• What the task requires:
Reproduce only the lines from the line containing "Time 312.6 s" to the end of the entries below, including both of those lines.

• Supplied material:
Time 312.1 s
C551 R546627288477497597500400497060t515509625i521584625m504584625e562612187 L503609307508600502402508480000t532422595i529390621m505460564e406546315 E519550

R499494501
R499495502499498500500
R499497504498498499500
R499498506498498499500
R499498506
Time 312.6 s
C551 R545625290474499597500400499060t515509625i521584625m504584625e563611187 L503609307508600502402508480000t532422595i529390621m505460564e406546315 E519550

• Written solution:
Time 312.6 s
C551 R545625290474499597500400499060t515509625i521584625m504584625e563611187 L503609307508600502402508480000t532422595i529390621m505460564e406546315 E519550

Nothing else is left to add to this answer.